I'm creating a script tool where the user is able to map the trade of commodities from an exporting country to a set of importing countries. In the script, a Feature Class is created representing the latitude and longitude of the captial of the exporting country and the latitude and longitude of the capitals of the importing countries. A line is then drawn between these sets of points to indicate the flow of the commodity.

The commodity data used in the script tool were downloaded as a csv file and then converted to a pandas DataFrame. The individual using the tool is able to specify parameters to subset the pandas DataFrame. For example, a user could specify that they're interested in the trade of Coffee from Burundi for the years 2010 and 2011. The tool will then display the flow of coffee to Burundi's trade partners for the years 2010 and 2011. In subsetting the DataFrame, the only information left in the DataFrame is that which is needed to map the flows between trade partners.

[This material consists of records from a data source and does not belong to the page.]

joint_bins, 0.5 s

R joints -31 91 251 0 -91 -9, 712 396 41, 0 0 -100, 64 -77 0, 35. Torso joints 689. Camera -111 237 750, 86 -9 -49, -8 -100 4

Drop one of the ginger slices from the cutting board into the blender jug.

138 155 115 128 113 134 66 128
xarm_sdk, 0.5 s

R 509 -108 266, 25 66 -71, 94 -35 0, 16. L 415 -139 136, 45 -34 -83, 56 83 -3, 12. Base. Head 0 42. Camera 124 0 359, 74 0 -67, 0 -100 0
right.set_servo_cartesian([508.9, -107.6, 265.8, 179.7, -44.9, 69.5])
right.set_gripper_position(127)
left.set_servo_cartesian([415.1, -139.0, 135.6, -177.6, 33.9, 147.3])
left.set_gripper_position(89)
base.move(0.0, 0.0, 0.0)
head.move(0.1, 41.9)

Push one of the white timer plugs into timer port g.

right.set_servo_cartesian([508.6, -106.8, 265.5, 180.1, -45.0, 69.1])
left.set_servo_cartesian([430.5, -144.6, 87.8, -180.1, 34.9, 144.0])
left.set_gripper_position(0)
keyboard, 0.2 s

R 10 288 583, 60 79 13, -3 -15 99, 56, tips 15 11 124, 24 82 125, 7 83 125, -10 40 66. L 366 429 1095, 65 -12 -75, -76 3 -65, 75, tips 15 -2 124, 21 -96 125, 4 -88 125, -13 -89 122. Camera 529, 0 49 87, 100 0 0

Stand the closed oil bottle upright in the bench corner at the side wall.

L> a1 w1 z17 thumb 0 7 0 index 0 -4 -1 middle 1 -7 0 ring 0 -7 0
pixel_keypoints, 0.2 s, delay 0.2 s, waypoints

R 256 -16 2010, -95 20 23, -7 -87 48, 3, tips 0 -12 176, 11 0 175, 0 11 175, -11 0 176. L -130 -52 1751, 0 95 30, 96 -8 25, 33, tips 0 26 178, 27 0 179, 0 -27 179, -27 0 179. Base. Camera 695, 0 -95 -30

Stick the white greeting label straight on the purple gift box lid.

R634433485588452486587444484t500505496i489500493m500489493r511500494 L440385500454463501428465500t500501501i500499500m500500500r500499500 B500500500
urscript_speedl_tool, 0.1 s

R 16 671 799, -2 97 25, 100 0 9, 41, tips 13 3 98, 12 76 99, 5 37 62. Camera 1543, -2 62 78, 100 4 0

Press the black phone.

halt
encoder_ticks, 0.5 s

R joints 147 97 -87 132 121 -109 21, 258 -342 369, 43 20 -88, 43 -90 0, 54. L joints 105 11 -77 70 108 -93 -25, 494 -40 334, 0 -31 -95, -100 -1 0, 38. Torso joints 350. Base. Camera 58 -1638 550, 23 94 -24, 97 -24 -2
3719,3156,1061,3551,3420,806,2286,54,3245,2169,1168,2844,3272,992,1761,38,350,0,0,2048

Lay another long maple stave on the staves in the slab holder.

Unfortunately, I'm running into trouble when I attempt to add the content of the pandas DataFrame to the Feature Class. When the Feature Class is created it simply represents the connections between exporting and importing countries (the attribute table of the Feature Class at this stage is shown in the attached image CommodityFlows1). I then add columns for the data that I intend to bring in from the pandas DataFrame (the attribute table after these columns are added are shown in CommodityFlows2). I then attempt to use UpdateCursor to add the information from the pandas DataFrame to the Feature Class' attribute table. However, when I do this, I receive the error: "An error occurred: 0".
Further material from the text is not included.